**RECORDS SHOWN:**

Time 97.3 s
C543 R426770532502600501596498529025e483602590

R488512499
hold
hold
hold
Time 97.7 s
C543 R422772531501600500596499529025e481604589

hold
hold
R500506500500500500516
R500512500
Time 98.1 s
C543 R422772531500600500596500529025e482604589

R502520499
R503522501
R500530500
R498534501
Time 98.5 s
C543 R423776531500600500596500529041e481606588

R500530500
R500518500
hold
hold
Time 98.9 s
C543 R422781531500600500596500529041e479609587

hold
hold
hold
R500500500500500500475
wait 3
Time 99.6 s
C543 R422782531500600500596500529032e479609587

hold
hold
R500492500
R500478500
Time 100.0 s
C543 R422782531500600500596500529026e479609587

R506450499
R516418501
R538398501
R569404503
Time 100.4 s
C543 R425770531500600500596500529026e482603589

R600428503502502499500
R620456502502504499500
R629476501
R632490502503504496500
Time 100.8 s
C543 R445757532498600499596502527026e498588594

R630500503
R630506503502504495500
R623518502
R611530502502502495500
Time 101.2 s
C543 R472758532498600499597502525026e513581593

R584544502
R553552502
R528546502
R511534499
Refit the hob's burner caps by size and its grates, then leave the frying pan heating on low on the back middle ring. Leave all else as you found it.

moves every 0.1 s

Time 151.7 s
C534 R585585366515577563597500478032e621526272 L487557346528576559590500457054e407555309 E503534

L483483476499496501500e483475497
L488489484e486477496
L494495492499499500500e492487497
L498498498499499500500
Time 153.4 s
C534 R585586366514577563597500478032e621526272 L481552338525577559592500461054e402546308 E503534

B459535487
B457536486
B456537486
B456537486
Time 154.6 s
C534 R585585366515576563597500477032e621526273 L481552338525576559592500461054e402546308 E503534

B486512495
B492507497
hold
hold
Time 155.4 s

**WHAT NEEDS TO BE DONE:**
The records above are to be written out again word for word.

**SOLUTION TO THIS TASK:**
Time 97.3 s
C543 R426770532502600501596498529025e483602590

R488512499
hold
hold
hold
Time 97.7 s
C543 R422772531501600500596499529025e481604589

hold
hold
R500506500500500500516
R500512500
Time 98.1 s
C543 R422772531500600500596500529025e482604589

R502520499
R503522501
R500530500
R498534501
Time 98.5 s
C543 R423776531500600500596500529041e481606588

R500530500
R500518500
hold
hold
Time 98.9 s
C543 R422781531500600500596500529041e479609587

hold
hold
hold
R500500500500500500475
wait 3
Time 99.6 s
C543 R422782531500600500596500529032e479609587

hold
hold
R500492500
R500478500
Time 100.0 s
C543 R422782531500600500596500529026e479609587

R506450499
R516418501
R538398501
R569404503
Time 100.4 s
C543 R425770531500600500596500529026e482603589

R600428503502502499500
R620456502502504499500
R629476501
R632490502503504496500
Time 100.8 s
C543 R445757532498600499596502527026e498588594

R630500503
R630506503502504495500
R623518502
R611530502502502495500
Time 101.2 s
C543 R472758532498600499597502525026e513581593

R584544502
R553552502
R528546502
R511534499
Refit the hob's burner caps by size and its grates, then leave the frying pan heating on low on the back middle ring. Leave all else as you found it.

moves every 0.1 s

Time 151.7 s
C534 R585585366515577563597500478032e621526272 L487557346528576559590500457054e407555309 E503534

L483483476499496501500e483475497
L488489484e486477496
L494495492499499500500e492487497
L498498498499499500500
Time 153.4 s
C534 R585586366514577563597500478032e621526272 L481552338525577559592500461054e402546308 E503534

B459535487
B457536486
B456537486
B456537486
Time 154.6 s
C534 R585585366515576563597500477032e621526273 L481552338525576559592500461054e402546308 E503534

B486512495
B492507497
hold
hold
Time 155.4 s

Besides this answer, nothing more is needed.